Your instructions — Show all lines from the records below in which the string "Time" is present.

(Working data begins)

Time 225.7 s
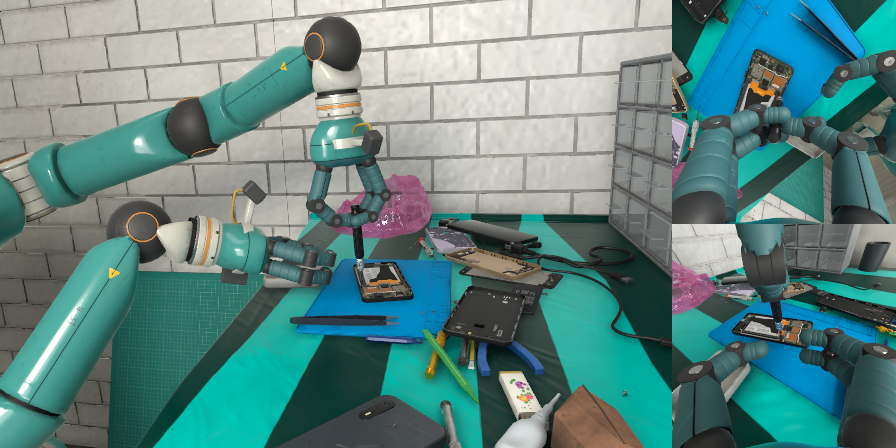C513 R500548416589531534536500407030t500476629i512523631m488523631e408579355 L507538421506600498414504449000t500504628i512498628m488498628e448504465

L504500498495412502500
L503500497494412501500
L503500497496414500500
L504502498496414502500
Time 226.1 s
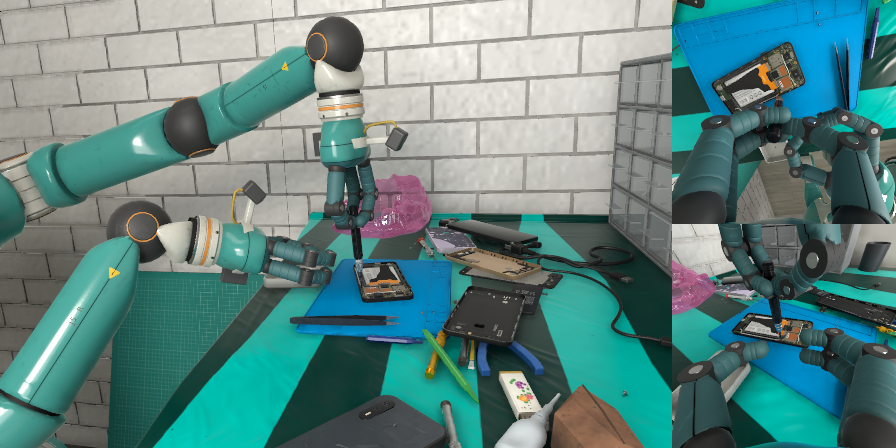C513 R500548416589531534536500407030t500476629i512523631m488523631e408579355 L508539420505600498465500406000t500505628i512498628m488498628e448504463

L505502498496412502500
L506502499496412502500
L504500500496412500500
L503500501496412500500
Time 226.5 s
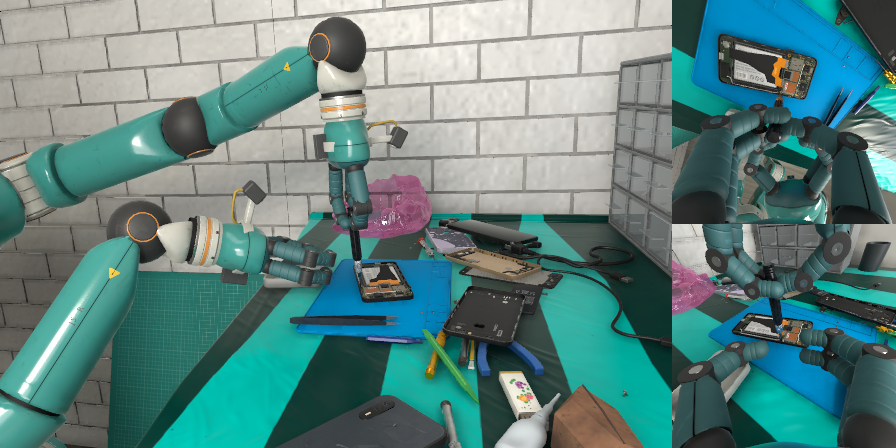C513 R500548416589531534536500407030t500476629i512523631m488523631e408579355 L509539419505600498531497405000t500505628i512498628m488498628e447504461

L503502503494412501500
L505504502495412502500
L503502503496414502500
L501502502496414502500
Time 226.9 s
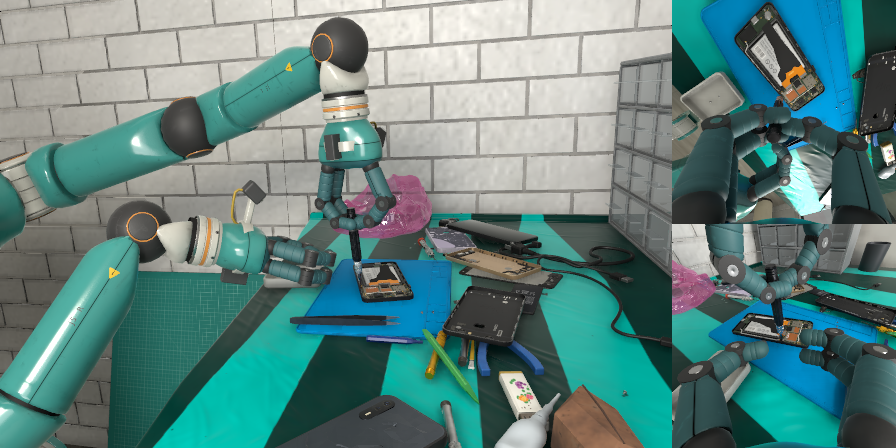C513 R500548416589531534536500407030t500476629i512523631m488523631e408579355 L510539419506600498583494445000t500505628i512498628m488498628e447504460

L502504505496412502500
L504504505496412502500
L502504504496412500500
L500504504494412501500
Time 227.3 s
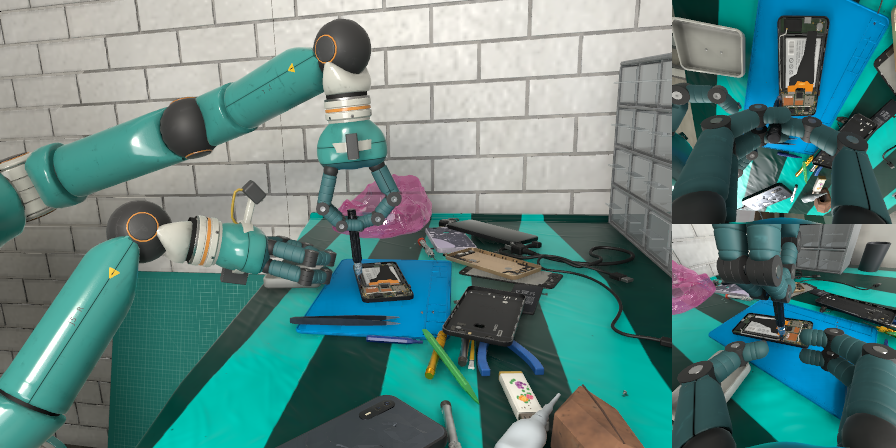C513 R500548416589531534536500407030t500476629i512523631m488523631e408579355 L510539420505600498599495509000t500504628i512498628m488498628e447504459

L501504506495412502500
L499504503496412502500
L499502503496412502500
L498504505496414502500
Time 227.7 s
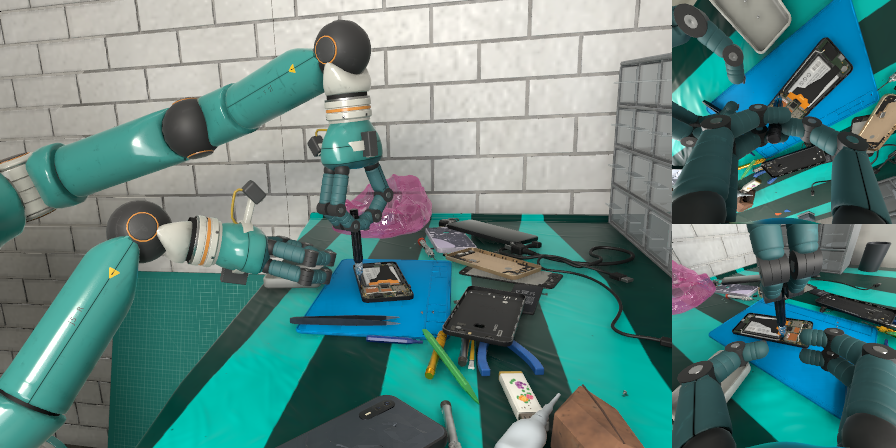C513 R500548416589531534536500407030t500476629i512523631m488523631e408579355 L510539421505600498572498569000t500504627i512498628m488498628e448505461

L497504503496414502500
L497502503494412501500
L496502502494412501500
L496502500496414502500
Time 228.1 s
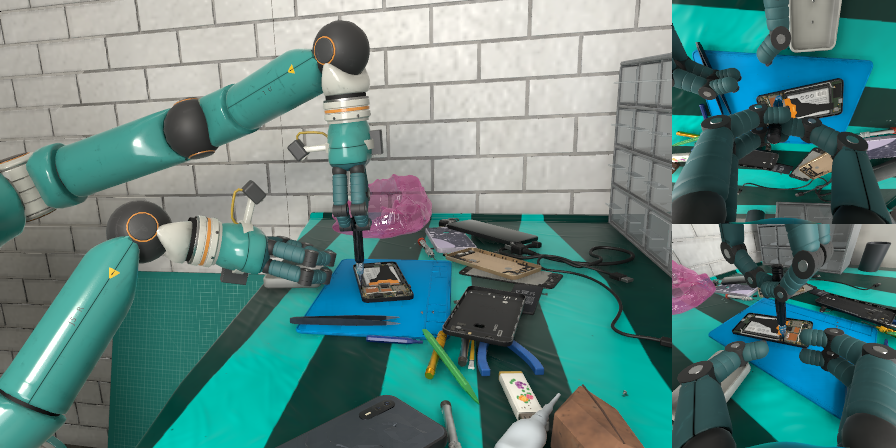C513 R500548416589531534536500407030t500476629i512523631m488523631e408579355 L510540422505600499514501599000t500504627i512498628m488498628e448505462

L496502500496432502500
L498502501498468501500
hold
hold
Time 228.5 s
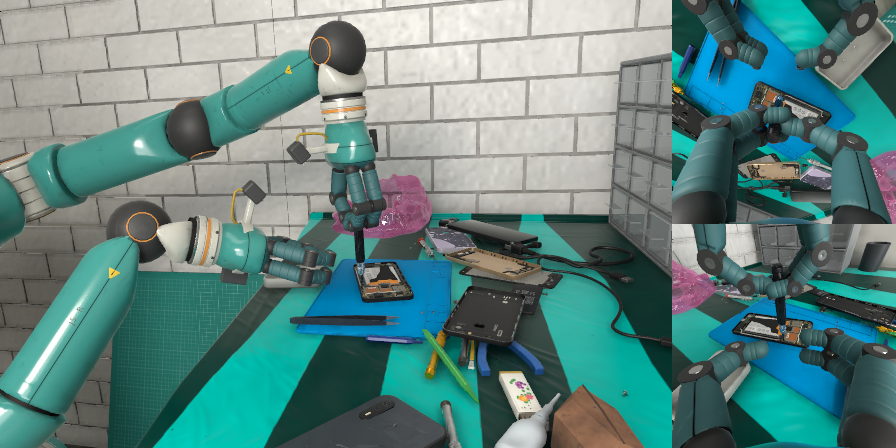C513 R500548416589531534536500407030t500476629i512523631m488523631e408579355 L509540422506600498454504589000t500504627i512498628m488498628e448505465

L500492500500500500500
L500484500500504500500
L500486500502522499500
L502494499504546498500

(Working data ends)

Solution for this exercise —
Time 225.7 s
Time 226.1 s
Time 226.5 s
Time 226.9 s
Time 227.3 s
Time 227.7 s
Time 228.1 s
Time 228.5 s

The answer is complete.